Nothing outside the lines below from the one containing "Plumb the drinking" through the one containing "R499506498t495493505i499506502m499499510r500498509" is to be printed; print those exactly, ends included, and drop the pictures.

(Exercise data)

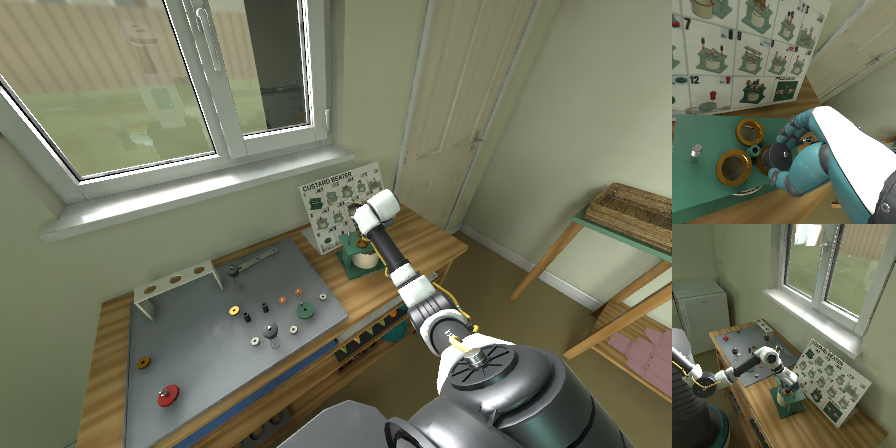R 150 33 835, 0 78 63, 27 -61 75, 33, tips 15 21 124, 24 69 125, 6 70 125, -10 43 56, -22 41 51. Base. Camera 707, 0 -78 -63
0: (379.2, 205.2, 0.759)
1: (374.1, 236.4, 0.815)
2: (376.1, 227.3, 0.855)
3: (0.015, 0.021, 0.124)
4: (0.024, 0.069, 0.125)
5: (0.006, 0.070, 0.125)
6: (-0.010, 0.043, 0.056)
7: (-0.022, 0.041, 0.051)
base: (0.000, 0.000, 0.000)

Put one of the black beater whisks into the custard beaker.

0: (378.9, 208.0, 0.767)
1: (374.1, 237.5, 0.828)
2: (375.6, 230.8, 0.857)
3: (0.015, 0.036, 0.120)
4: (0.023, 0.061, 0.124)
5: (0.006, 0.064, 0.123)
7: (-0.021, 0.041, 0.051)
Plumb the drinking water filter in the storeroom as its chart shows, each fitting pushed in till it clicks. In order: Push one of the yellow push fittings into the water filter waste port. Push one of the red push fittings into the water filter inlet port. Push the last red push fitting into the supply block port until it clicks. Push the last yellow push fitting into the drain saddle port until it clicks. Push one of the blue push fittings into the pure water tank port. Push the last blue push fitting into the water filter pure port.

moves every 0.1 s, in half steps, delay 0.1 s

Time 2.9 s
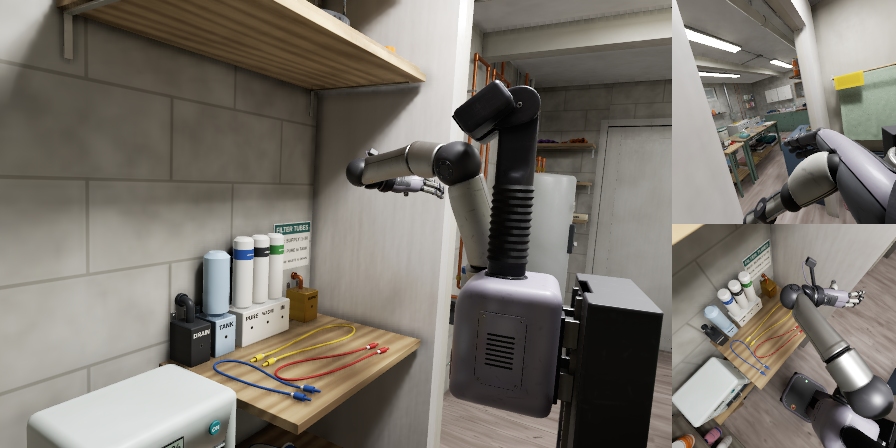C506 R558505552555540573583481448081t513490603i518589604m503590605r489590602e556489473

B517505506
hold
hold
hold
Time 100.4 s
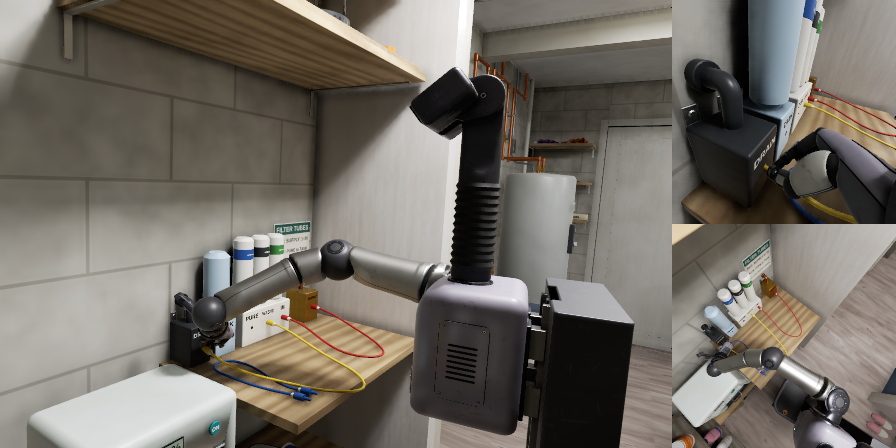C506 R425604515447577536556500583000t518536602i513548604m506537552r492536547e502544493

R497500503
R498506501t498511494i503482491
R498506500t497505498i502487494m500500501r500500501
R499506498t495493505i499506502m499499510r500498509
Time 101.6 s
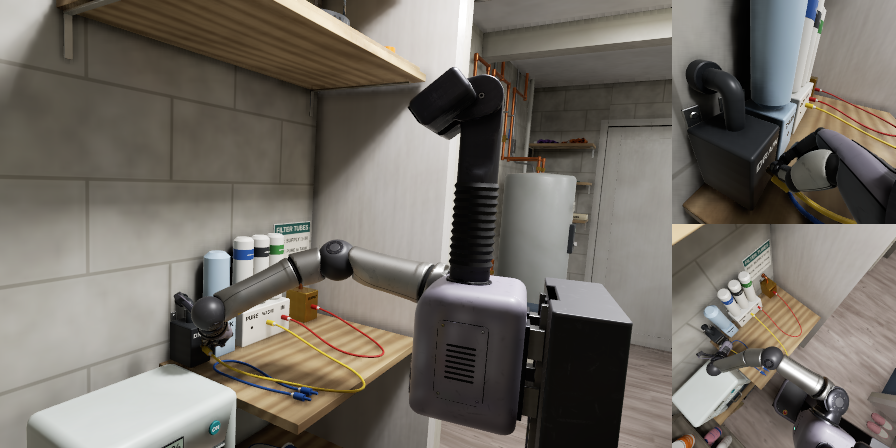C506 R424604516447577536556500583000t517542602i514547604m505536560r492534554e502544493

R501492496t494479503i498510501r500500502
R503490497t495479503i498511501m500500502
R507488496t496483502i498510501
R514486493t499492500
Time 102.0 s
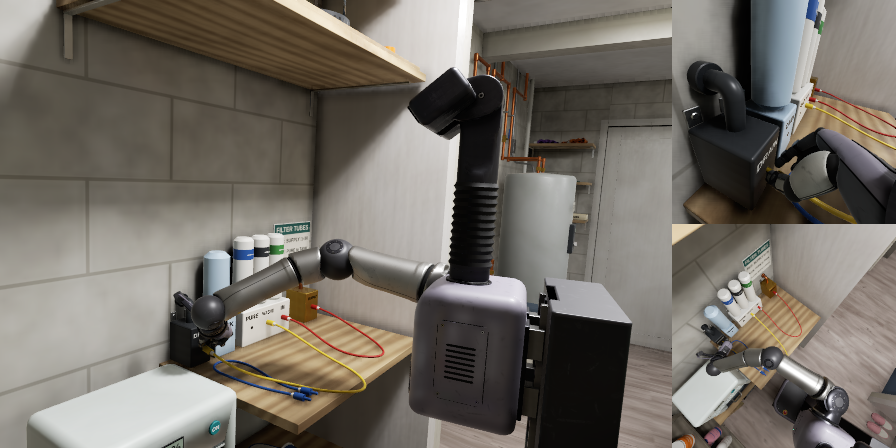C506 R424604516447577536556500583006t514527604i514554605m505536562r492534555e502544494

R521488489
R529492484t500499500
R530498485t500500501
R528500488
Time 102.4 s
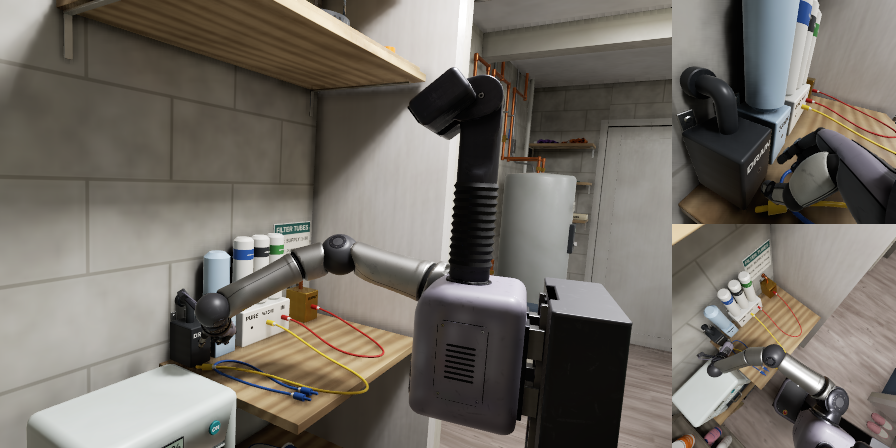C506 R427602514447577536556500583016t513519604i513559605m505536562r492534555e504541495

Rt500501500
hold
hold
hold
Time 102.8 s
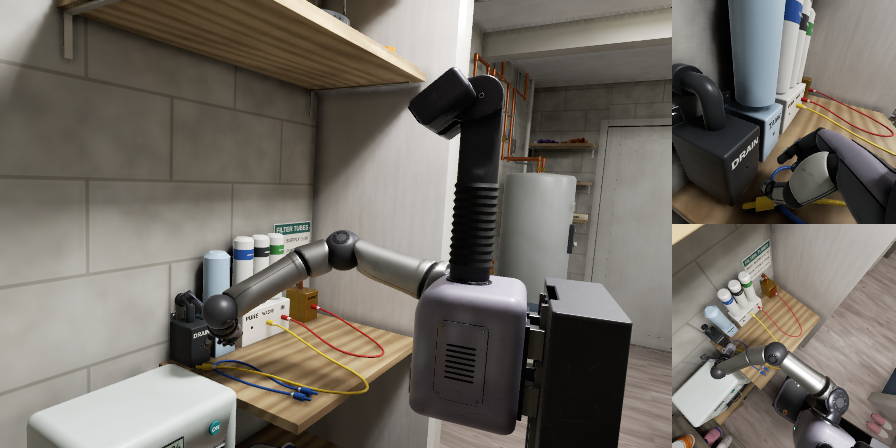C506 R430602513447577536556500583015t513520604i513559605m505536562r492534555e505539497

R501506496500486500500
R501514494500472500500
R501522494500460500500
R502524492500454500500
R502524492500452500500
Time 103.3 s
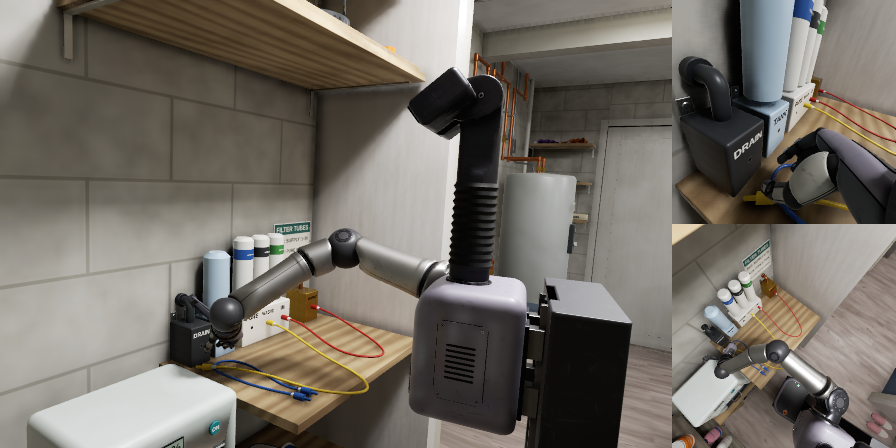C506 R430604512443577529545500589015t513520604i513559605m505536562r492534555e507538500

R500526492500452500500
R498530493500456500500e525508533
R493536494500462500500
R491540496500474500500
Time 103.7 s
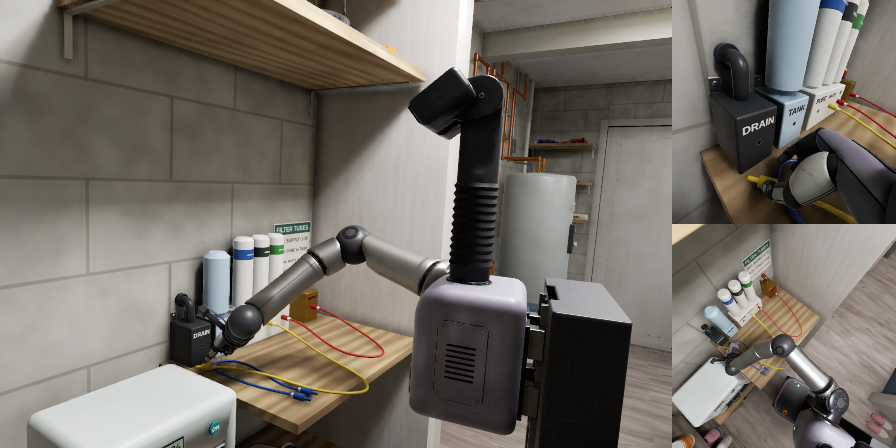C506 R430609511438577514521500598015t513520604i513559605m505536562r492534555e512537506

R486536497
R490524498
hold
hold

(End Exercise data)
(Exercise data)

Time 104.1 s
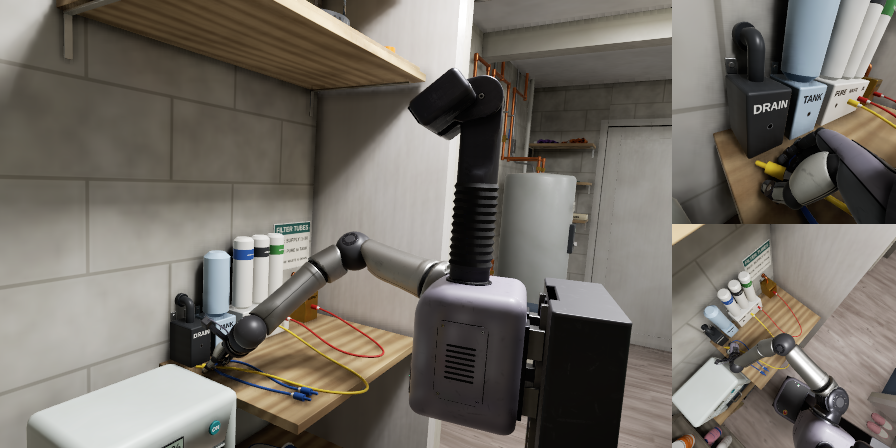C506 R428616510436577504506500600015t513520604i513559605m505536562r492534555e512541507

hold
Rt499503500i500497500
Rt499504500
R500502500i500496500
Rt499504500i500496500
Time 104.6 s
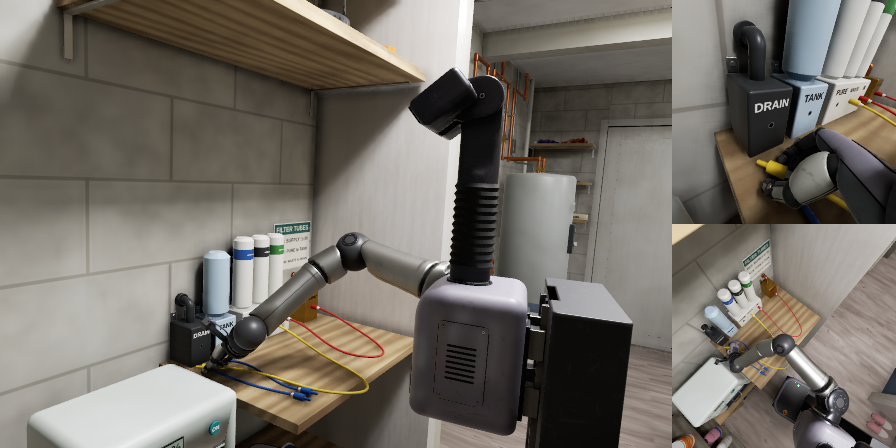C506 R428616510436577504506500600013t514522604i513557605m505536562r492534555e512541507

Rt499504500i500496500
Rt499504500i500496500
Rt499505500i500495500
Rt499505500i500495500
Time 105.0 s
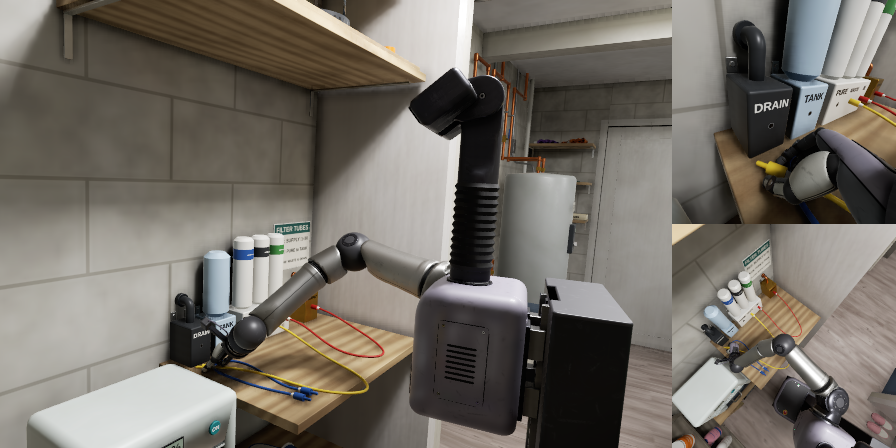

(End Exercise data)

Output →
Plumb the drinking water filter in the storeroom as its chart shows, each fitting pushed in till it clicks. In order: Push one of the yellow push fittings into the water filter waste port. Push one of the red push fittings into the water filter inlet port. Push the last red push fitting into the supply block port until it clicks. Push the last yellow push fitting into the drain saddle port until it clicks. Push one of the blue push fittings into the pure water tank port. Push the last blue push fitting into the water filter pure port.

moves every 0.1 s, in half steps, delay 0.1 s

Time 2.9 s
C506 R558505552555540573583481448081t513490603i518589604m503590605r489590602e556489473

B517505506
hold
hold
hold
Time 100.4 s
C506 R425604515447577536556500583000t518536602i513548604m506537552r492536547e502544493

R497500503
R498506501t498511494i503482491
R498506500t497505498i502487494m500500501r500500501
R499506498t495493505i499506502m499499510r500498509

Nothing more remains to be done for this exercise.